Ну вот, теперь я хочу дать слово своему читателю, пожилому человеку из Калифорнии, который прислал мне самый смешной и трогательный рассказ. Зовут его Жорж Думбадзе. И вот что он мне написал:
«Глубокоуважаемый Земляк и журналист с Большим сердцем! Прошу у Вас разрешения посвятить эти страницы Вашей дорогой племяннице Асе».
Начинаю с птиц.
Как-то у нас в Калифорнии, в городе Сепулведа, где я живу, случилось очень сильное землетрясение. Вся посуда на кухне была разбита, книги и вазочки валялись на полу, штукатурка отвалилась от стен и потолка и засыпала все полы. Когда мы с женой оправились от паники, первое, что спросила жена, было: «А как наша канарейка Пичи?» Я побежал в спальню, где висела клетка с нашей желтой птичкой, и — о, ужас! — клетка валялась на полу. Я поднял клетку и увидел, что Пичи жива, но стоит на одной ноге. На следующий день жена увидела, что Пичи все еще стоит на одной ноге, и попросила меня отвезти птичку к канареечному доктору. Доктор оказался очень красивой дамой, и я ей сказал, что землетрясение сломало ножку моей канарейке. Доктор взяла лупу в одну руку, а в другую — мою канарейку Пичи, повернула ее вниз головой и стала внимательно осматривать ее ножки. А потом сказала:
«Нет, сэр, землетрясение у вашей канарейки ногу не сломало. У нее просто подагра».
«Подагра?! — удивился я. — Да вы что? У нас в России только великие князья и высший свет страдали этой болезнью — из-за икры и шампанского!»
«Правильно, — сказала доктор. — Но я вижу по клетке, что вы даете вашей Пичи аристократическую пищу. А вы замените теперь ее рацион обыкновенными семенами».
Конечно, я выполнил этот приказ, и через две недели действительно простая пища вылечила птичку. А кроме Пичи, у меня живут еще два воробья. Когда-то я нашел в траве двух крошечных птенцов. Принес домой и выходил их, кормя так же, как вы своих воронят, часами через пипетку. Им теперь обоим по восемь с лишним лет. Но это не все. Еще приютились у нас два котенка, черный и белый. Выросли и сделались расистами — белый ненавидит черного, а черный — белого. Так что один спит в моей спальне, а другой — в спальне у жены. И имя белого кота Наполеон, а черной кошки — Жозефина.
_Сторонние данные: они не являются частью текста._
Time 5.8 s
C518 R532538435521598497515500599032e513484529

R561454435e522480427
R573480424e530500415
А теперь самое главное — о собаках.
Как-то жена мне сказала: «Жорж, у нас семья неполная». Я удивился: «Как так? У нас есть дочь, две племянницы и племянник, и все — с семьями. Ты что, — говорю, — хочешь теперь на старости лет сына русского происхождения — будущего президента Америки?» «Нет, — говорит жена, — я хочу собаку. А поскольку, — говорит, — я из Бостона, то купи мне бостонского бульдога!» Ну, что делать? Пошел я в городской собачник и попросил дать мне бостонского бульдога.
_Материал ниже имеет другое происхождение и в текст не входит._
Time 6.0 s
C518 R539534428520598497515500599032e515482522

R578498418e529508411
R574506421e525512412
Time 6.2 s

«Простите, — сказал мне собачий менеджер, — но бостонского бульдога у нас нет, а есть английский бульдог по имени Сюрприз». Подвел меня к клетке, и я вижу: сидит там не бульдог, а сам премьер-министр Черчилль, точнее сходства невозможно придумать, только сигары не хватает.
Я решил, что купить такую замечательную собаку мне будет не по карману, она, наверно, стоит 75 или даже 100 долларов. Но собачий заведующий мне сказал: «Откуда вы взяли такие суммы? Этот бульдог стоит пять долларов, и если вы его купите, то я еще дам впридачу вот эту цепочку-поводок, которая в два раза дороже, чем сам Сюрприз».